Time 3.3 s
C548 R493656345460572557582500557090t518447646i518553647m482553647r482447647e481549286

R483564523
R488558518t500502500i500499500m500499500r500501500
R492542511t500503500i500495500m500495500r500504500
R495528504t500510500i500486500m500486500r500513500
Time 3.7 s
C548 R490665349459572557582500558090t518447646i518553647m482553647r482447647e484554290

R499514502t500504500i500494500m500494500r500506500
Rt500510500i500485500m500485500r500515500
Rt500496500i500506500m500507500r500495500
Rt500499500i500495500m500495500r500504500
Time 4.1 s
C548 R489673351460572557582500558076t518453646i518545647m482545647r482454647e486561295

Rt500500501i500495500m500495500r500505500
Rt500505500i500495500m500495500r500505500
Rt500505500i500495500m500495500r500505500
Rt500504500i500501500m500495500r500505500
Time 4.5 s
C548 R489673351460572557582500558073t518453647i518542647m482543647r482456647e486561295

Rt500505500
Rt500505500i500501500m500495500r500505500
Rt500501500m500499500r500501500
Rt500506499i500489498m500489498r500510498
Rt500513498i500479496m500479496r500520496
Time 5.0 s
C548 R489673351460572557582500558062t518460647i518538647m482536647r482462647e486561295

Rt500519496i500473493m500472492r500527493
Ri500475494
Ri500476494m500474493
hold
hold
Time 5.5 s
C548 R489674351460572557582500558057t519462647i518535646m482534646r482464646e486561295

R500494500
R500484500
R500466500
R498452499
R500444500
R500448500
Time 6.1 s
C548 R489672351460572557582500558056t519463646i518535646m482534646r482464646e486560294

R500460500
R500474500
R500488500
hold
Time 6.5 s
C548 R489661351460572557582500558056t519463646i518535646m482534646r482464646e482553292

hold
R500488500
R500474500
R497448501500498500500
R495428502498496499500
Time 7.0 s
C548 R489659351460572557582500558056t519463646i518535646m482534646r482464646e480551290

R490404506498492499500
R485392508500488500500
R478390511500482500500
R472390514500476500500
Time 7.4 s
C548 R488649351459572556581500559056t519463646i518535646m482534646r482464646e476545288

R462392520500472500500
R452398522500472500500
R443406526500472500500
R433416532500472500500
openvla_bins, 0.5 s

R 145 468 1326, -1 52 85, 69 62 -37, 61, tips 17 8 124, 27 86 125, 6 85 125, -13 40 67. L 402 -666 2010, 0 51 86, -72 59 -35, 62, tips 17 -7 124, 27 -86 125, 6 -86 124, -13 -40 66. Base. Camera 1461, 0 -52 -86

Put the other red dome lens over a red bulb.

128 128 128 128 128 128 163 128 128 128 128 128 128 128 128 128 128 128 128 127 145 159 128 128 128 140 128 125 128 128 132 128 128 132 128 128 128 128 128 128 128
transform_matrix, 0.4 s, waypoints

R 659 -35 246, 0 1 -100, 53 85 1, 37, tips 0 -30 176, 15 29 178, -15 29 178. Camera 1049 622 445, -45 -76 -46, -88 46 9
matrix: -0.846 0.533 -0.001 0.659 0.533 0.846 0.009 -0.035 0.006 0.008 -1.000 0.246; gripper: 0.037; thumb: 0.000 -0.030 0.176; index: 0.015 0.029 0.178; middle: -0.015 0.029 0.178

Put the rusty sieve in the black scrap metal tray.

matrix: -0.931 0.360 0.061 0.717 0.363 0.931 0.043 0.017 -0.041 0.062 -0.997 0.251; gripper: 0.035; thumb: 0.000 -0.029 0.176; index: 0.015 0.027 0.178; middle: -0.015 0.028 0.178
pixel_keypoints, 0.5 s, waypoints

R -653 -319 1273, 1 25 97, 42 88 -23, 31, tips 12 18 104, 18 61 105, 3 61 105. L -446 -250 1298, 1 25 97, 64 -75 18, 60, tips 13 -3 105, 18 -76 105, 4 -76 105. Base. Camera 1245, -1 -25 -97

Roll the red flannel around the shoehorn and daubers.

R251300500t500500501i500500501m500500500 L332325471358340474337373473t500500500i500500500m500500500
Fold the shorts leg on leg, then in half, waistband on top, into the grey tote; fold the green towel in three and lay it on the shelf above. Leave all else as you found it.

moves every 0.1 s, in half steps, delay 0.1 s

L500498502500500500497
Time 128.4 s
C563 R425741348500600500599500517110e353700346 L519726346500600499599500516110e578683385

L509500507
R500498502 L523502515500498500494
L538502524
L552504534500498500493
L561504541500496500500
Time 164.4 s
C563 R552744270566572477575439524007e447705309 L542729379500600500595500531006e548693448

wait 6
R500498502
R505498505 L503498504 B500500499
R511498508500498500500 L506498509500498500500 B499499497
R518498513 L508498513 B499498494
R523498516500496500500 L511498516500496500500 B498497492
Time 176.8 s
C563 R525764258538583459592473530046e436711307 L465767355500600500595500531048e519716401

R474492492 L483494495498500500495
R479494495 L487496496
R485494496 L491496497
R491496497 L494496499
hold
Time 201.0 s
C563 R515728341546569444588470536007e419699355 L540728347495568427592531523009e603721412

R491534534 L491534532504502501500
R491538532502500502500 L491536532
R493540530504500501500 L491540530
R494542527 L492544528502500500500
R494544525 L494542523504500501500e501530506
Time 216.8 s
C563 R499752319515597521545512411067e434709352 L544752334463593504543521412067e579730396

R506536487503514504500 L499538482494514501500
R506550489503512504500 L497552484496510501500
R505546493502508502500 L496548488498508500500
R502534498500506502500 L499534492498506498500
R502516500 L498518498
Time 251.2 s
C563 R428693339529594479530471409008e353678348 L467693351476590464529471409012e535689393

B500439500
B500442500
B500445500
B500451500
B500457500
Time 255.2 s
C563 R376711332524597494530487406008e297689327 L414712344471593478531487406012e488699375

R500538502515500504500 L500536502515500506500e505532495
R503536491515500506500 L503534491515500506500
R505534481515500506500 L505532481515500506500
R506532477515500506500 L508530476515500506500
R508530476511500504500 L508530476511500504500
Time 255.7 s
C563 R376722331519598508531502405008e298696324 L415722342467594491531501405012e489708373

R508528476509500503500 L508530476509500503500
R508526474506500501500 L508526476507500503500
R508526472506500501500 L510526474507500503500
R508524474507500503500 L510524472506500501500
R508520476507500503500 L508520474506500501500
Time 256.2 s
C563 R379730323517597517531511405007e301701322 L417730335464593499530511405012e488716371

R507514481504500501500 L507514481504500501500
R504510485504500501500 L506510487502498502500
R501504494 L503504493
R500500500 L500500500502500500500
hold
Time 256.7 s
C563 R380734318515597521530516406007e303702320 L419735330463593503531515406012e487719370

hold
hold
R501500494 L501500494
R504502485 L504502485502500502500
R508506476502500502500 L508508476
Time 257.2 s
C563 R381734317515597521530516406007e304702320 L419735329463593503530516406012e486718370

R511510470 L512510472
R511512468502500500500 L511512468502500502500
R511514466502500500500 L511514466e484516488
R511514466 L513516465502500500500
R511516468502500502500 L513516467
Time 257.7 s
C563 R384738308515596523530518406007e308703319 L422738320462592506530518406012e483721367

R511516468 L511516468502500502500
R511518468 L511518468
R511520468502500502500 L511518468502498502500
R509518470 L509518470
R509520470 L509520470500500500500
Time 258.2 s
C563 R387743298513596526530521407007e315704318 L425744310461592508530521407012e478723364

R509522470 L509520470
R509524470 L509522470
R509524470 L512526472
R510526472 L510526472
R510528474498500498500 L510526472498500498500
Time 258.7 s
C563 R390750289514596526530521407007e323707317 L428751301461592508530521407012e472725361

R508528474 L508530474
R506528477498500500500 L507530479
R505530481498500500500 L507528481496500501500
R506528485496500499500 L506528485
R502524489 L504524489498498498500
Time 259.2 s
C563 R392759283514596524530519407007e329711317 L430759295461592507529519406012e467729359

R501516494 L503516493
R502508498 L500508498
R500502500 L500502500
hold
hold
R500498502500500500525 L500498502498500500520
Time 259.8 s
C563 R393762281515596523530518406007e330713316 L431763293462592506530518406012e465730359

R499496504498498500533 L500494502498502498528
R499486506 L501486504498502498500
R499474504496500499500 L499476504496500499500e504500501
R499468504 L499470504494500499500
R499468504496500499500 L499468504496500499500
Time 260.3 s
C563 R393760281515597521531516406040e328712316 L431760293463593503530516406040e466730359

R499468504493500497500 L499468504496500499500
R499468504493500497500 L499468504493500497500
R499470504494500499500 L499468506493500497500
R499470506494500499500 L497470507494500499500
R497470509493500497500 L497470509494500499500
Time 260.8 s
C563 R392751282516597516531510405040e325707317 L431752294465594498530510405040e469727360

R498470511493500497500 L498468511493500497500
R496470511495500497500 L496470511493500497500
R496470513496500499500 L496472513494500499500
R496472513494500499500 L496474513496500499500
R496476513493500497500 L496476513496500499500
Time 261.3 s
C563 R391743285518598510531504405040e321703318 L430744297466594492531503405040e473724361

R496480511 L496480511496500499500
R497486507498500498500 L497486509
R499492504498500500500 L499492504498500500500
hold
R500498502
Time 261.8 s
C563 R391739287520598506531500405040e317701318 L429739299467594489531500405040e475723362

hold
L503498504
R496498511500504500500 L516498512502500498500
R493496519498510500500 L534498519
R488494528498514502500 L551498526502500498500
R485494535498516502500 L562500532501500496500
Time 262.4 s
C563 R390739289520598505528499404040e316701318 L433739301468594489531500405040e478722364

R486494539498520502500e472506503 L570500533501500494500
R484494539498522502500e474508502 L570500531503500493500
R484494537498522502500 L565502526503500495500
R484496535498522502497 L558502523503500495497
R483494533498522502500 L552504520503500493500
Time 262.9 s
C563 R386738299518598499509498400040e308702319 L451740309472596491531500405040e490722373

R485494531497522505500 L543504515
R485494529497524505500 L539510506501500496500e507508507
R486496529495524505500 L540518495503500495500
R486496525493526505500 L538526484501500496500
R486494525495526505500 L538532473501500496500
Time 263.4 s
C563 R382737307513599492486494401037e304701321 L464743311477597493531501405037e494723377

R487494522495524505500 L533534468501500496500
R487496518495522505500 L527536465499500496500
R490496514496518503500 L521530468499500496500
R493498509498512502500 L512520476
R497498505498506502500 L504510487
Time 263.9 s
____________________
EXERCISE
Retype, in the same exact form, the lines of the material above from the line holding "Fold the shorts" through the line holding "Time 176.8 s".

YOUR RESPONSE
Fold the shorts leg on leg, then in half, waistband on top, into the grey tote; fold the green towel in three and lay it on the shelf above. Leave all else as you found it.

moves every 0.1 s, in half steps, delay 0.1 s

L500498502500500500497
Time 128.4 s
C563 R425741348500600500599500517110e353700346 L519726346500600499599500516110e578683385

L509500507
R500498502 L523502515500498500494
L538502524
L552504534500498500493
L561504541500496500500
Time 164.4 s
C563 R552744270566572477575439524007e447705309 L542729379500600500595500531006e548693448

wait 6
R500498502
R505498505 L503498504 B500500499
R511498508500498500500 L506498509500498500500 B499499497
R518498513 L508498513 B499498494
R523498516500496500500 L511498516500496500500 B498497492
Time 176.8 s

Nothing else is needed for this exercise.